她坐了一会儿,然后侧过头看向他。他正靠着沙发靠背,手里握着那只杯子,目光落向客厅窗外渐暗的天色,像在用自己的方式完成这个空间的第一页。她收回目光,靠在沙发靠背上,头顶的灯光把她的影子轻轻拢在怀里,感觉到自己正在缓慢地进入这个空间,像水渗进干燥的泥土。远处街角的路灯在同一时刻依次亮起,暖黄色的光圈在暮色中铺展开来,把整条街笼罩在一种持续的、均匀的光线中。她的呼吸和空间的节奏正在逐渐同步,而她正坐在这片光里,开始把这座房子变成她的日常。

新房安顿好之后,林晚邀请家人和朋友来新家聚了一次。选的是三月底的一个周末,天气暖和了,阳光透过朝南那排窗户洒进来,把整间客厅照得亮堂而温暖。她提前一天把屋子收拾了一遍——把窗台上的绿植重新摆好,茶几上放了一瓶新买的洋桔梗,厨房台面上备好了茶和水果。她站在客厅中央环顾了一圈,觉得这间屋子被阳光、绿植和那些她一件件带进来的东西填满之后,已经不再是一间装修好的房子了,更像是她住的地方。
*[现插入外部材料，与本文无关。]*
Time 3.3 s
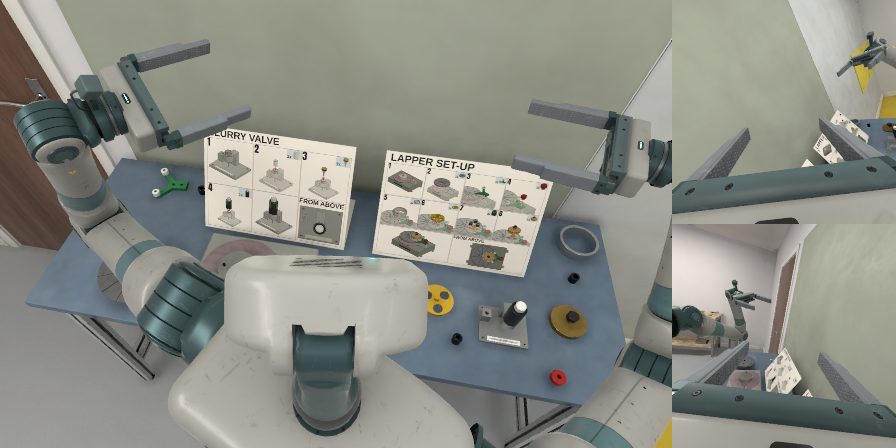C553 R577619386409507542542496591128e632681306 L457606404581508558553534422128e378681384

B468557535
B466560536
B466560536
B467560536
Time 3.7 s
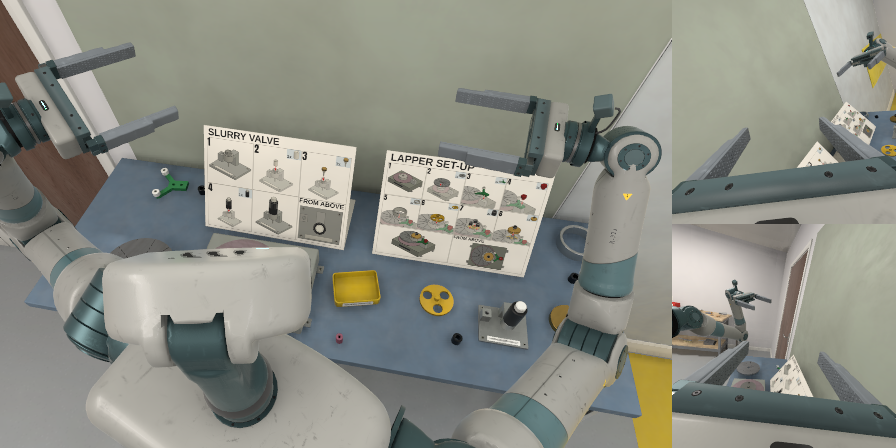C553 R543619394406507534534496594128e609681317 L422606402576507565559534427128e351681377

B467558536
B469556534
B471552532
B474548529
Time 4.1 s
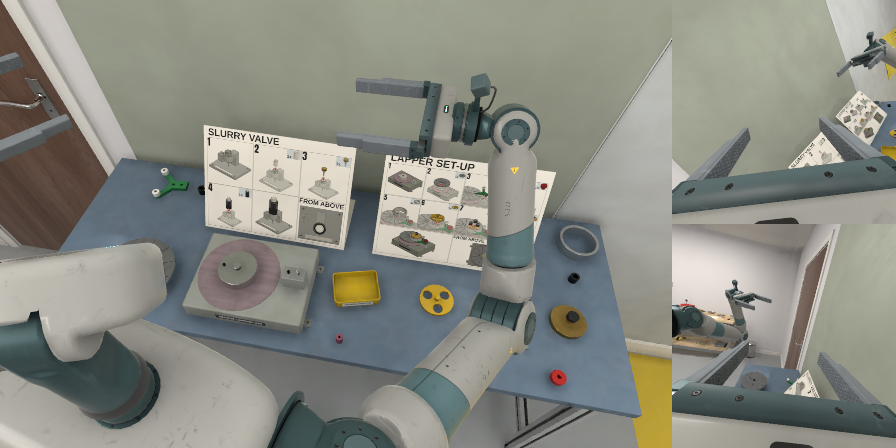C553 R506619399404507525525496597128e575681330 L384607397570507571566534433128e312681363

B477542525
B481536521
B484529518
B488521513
那天上午,她父母先到了。林母进门的时候手里拎着一袋刚切好的水果,在玄关换了鞋走进去,先环顾了一圈客厅,目光在窗台上那排绿植和沙发旁边的落地灯上各停了一下,然后说了一句这边光线挺好,把水果放在茶几上,走到窗边看了一眼窗外。林父跟在她后面,没有评价什么,但他走到阳台门边推开门试了试轨道顺滑度,又走回来在客厅沙发上坐下,用手掌压了压坐垫的软硬度,像在完成一套固定的检查程序,然后靠在靠背上说了一句沙发坐着挺舒服的。